Quartile rating: 8/10 · 1 rating
SEELE orders an all-out attack on NERV, aiming to destroy the Evas before Gendo can advance his own plans for the Human Instrumentality Project. Shinji is pushed to the limits of his sanity as he is forced to decide the fate of humanity.
The End of Evangelion is a singular, visceral cinematic experience that functions simultaneously as a conclusion and a deconstruction of its own narrative.
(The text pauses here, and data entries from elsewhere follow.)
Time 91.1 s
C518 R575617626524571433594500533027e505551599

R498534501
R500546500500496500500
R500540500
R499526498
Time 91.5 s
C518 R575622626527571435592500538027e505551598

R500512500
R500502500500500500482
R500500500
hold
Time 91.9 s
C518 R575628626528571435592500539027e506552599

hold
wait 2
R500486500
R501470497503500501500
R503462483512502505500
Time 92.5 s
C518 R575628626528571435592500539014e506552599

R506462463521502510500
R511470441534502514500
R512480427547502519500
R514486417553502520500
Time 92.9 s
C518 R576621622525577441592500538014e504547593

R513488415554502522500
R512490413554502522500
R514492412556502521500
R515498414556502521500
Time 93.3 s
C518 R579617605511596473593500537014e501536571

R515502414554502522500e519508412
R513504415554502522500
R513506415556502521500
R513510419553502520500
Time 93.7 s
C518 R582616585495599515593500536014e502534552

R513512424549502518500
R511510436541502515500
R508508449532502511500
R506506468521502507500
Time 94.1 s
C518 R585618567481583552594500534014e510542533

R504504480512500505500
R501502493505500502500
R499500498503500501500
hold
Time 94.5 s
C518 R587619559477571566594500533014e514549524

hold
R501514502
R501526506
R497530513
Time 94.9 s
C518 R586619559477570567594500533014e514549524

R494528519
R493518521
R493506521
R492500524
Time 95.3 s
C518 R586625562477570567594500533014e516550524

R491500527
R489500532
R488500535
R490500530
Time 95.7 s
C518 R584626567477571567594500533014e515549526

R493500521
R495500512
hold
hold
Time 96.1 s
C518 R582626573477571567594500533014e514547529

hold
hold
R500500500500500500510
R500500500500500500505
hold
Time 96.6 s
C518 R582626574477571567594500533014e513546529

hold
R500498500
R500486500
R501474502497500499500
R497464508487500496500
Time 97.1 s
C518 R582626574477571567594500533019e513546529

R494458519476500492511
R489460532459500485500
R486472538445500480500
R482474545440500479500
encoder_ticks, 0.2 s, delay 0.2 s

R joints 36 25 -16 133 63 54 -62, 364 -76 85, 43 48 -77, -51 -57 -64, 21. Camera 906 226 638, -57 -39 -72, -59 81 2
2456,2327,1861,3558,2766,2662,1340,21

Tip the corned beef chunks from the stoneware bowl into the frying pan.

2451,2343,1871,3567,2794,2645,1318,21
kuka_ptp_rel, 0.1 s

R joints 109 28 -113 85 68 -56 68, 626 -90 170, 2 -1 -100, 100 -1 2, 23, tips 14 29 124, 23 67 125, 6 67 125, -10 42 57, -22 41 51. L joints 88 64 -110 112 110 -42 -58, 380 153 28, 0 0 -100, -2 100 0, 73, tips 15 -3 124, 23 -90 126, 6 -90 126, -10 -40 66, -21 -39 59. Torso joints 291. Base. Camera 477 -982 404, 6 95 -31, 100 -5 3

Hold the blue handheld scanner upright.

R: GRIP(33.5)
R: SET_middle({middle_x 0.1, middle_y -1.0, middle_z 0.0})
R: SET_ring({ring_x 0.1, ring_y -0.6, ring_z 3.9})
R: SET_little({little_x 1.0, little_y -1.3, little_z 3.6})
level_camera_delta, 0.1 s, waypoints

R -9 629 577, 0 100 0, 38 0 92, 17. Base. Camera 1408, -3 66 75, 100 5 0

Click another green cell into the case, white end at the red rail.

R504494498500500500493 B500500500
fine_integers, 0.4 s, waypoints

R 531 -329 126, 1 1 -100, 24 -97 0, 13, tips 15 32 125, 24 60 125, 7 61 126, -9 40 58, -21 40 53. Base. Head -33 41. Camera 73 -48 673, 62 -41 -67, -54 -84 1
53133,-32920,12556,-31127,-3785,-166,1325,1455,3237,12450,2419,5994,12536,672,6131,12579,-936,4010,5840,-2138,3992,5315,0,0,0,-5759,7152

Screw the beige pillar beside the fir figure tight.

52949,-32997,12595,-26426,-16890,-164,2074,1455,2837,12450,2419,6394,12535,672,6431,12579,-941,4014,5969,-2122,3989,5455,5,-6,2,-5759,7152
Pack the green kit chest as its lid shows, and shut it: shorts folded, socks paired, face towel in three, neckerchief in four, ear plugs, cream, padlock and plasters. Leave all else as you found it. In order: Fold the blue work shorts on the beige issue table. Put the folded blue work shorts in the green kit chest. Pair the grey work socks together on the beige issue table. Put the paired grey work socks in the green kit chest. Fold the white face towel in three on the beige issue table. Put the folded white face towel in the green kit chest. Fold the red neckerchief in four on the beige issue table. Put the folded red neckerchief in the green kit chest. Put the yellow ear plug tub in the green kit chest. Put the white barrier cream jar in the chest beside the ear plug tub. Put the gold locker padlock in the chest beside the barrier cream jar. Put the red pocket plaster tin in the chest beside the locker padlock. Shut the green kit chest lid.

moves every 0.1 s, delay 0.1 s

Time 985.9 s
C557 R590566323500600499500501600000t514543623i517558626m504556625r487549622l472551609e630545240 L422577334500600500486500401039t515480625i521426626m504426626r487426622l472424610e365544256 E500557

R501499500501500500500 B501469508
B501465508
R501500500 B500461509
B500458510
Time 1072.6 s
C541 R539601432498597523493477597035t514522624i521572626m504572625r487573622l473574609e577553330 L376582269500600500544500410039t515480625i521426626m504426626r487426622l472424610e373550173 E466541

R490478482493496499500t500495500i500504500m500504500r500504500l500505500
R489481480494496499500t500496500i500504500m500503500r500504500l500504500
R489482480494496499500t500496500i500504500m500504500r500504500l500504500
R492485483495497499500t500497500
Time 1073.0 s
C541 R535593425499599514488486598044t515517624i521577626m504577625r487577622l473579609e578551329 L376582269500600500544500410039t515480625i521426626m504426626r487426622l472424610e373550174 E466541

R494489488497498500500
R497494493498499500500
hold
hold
The plot is audaciously dense — blending mecha warfare, Jungian psychology, Gnostic mythology, and existential horror into a coherent if deliberately opaque whole — earning a genuine 4. Cinematography is exceptional: Anno's direction employs jarring live-action inserts, extreme close-ups, fragmented editing, and hauntingly composed surreal imagery that remains visually unlike almost anything else in animation, warranting a 4. Novelty is equally high — the film's avant-garde structure and its willingness to weaponize the audience's psychological vulnerability against themselves is genuinely one-of-a-kind. The voice performances carry enormous emotional weight, particularly Ogata's Shinji, though the medium's conventions slightly limit the ceiling. The ending is deliberately alienating and ambiguous — Shinji's final rejection of Instrumentality is thematically earned but emotionally unresolved in ways that feel intentional yet also frustrating, placing it slightly below the film's other heights.